When, in the first half of the 19th century, the railways came along, the decline of the canals began. The last cargo boat to pass through Lancaster Canal’s quarter-mile long Hincaster tunnel did so in 1944.
In the decade of my birth – the 1960s – the motorway era was also born. Bulldozers pushed their way right across the canal to make way for the M6 and its junctions and bypasses. Beyond the rude damming of the canal by a road embankment at Tewitfield, eight abandoned locks climb up a hill, the only locks on the entire 55-mile stretch between Preston and Kendal.
They still flow with water but the lock gates are no more. There is a beautiful melancholy about it all, like visiting a ruined abbey. The water doesn’t know that it is no longer being put to use to lift boats up the hill. It rushes through the empty locks, a series of waterfalls, the pounds between them full of water lilies, marsh marigolds and irises.
Until the 19th century, no one would travel hundreds of miles in a day as many of those speeding past on the motorway are now doing.
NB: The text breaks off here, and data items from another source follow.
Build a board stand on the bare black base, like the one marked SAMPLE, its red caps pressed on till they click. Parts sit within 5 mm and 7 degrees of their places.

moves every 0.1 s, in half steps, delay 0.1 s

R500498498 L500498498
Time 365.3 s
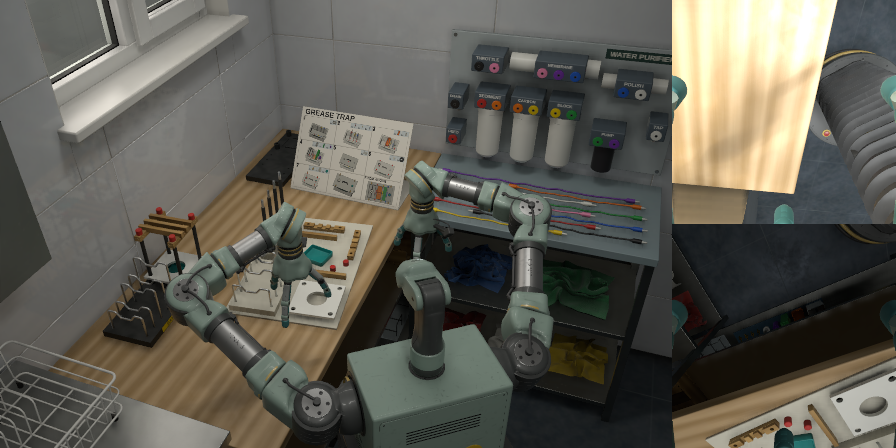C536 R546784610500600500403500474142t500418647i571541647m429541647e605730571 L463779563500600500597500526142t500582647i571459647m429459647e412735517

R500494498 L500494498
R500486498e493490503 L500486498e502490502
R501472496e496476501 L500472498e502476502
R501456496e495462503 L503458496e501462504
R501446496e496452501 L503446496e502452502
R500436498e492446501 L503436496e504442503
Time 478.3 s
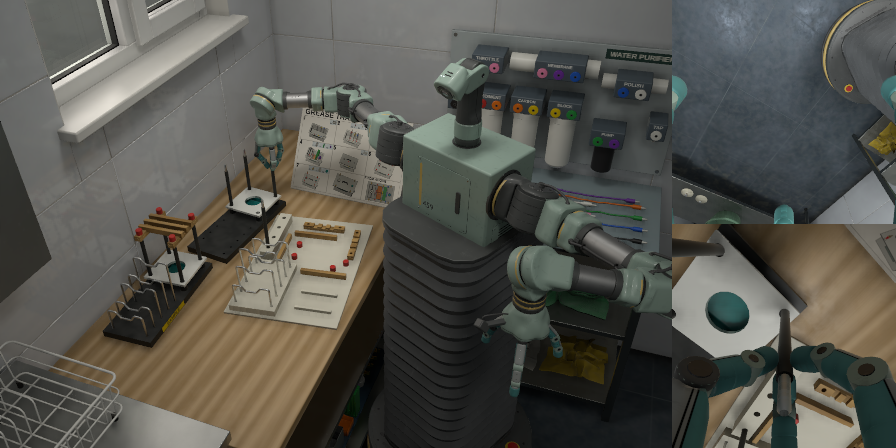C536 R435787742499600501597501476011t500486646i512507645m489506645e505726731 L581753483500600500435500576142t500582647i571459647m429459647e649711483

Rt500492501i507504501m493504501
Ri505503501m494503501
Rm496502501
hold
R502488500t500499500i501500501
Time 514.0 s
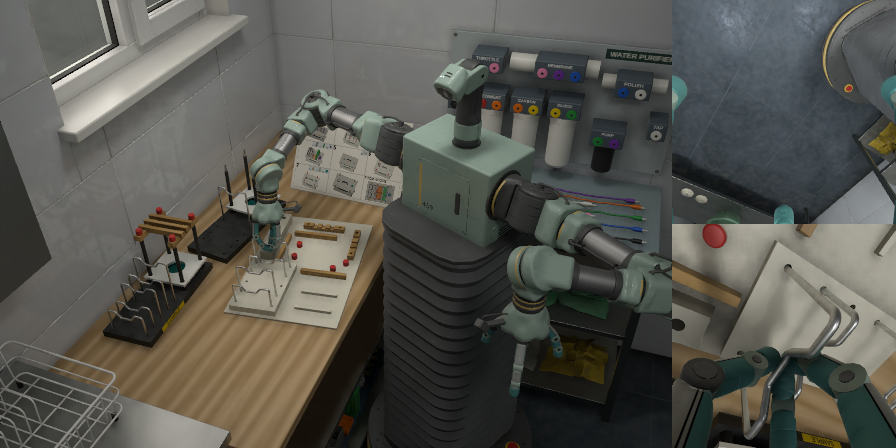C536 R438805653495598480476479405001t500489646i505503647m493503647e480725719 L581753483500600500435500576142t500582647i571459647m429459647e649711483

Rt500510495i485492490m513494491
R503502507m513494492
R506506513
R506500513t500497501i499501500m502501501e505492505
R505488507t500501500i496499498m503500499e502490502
Life was generally lived at 3mph: walking pace and the average speed of a horse-drawn boat. When the railways were being built, some critics theorised that passengers would die from excessive speed, human bodies unable to withstand 30mph.
Slow travel is something of a movement now, bolstered by the trend for mindfulness. Narrowboat holidays are booming, fuelled in part by TV documentaries and books about the canals. A two-hour “slow TV” experience of a narrowboat journey in real time, filmed from the front of a boat, with no narration, attracted over half a million viewers when it aired on BBC4 in 2015.
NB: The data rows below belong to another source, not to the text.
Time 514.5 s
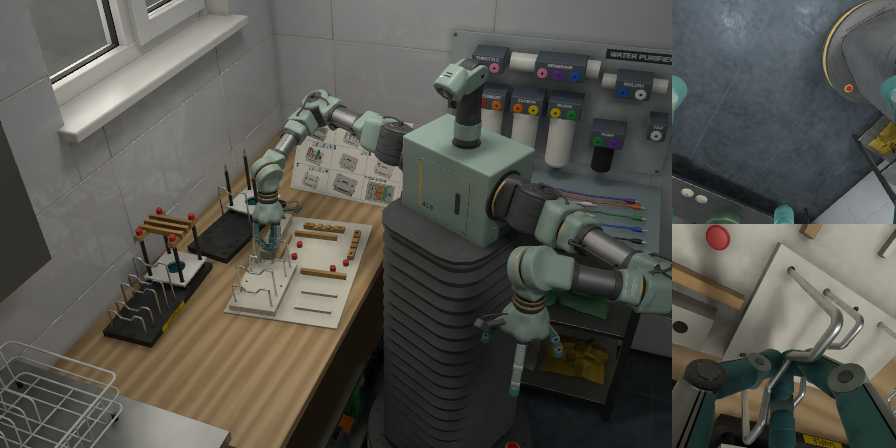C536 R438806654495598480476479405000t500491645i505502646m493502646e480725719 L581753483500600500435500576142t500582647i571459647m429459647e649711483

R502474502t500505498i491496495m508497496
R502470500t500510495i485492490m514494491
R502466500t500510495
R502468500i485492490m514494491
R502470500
To say the Northern Reaches – as the 14-mile stretch north of Tewitfield is called – is “unnavigable” is not entirely true. At the village of Crooklands there is one small and solitary narrowboat owned by the Lancaster Canal Trust that cruises along a discrete four-mile length. The Trust is campaigning for the full restoration of the canal to Kendal. Tens of millions of pounds are needed to squeeze the watery highway under roads and motorway and restore locks.
North of Crooklands the canal is dry. It is full of nettles and ash trees or ploughed and growing with wheat, its embankments still visible. Stone bridges arch over a grassy gully; a “winding hole” (where boats turn around) is now a grass-banked amphitheatre. A solitary swallow swoops low over what was the bed of the canal, as if with some distant memory of its wateriness. A tortoiseshell butterfly flits between clover and grasses.
The stretch into Kendal is prosaic, the ghost of the canal barely visible by now. All that remains is a tarmac path next to a brambly overgrown ditch. Its very northernmost point – where sloops and barges once unloaded their cargoes – is now the site of a household waste recycling facility on a lane called Canal Head.
• This article was amended on 18 February to correct the caption on the photograph of Crooklands. The village is in Cumbria, not south of Lancaster.